When to fast for fat loss?
No more than twice a week for everyday people. Yes some people do this every day but if you embark on any dietary change it should be long term, and IF every day is usually not practical for most people, so leads to relapse. Weekends can be a good time for IF as you’ll likely be getting up later and brunch is more practical.
So, does fitnaturally support IF and is fasting effective for fat loss?
fitnaturally does not promote IF overtly because it’s a bit of a fad, in that people grab it as a weight loss tool and it turns out to be another five minute wonder; a few months down the line they’re onto the next thing and so it goes on. Fasting can also be a very strong trigger for eating disorders, and be used as a form of unnecessary and emotionally-unhealthy food and weight control. On top of all that it can be dangerous, operating vehicles or machinery or working in any risky situation where you need your full wits about you could go fatally wrong if you have low blood sugar.
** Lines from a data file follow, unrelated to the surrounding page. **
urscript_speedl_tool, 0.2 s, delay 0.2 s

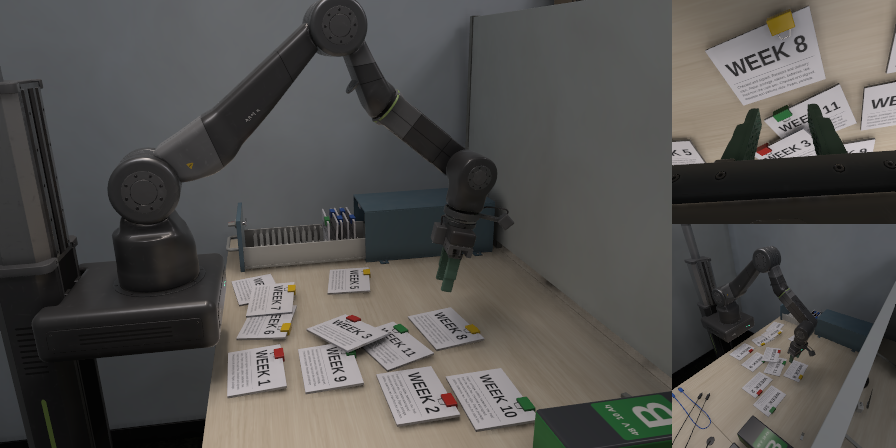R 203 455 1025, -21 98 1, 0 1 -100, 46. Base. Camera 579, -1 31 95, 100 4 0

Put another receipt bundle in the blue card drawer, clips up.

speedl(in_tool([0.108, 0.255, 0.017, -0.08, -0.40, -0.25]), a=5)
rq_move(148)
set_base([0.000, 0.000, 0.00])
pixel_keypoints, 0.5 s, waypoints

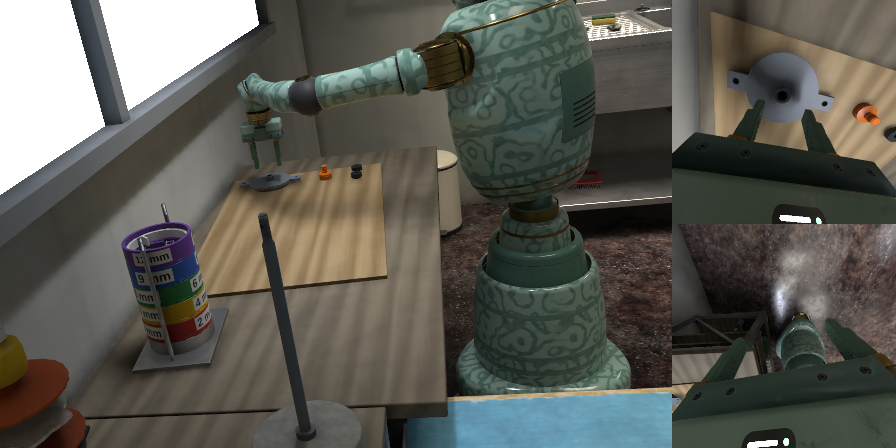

However, not to throw the baby out with the bathwater, fasting is suitable for some people some of the time and can be part of a long term fat loss ‘toolbox’. We treat it simply as a way of cutting energy intake in low-risk people.
The bottom line
IF is fine a couple of times a week as a tool to cut energy intake in low-risk people. However, three nutritious meals a day is just as effective for fat loss and good nutrition if the sum of those meals causes an energy deficit and includes a wide range of real food. For people whose lives have more flexibility and who are low-risk given all that’s mentioned above, IF can be a way of life. As with any dietary regime IF should not be seen not as a temporary fix but as a long-term way of eating and be planned with that in mind in order to avoid malnutrition.
I must repeat that IF should not be tried by anyone with a tendency, risk of or predisposition to eating disorders.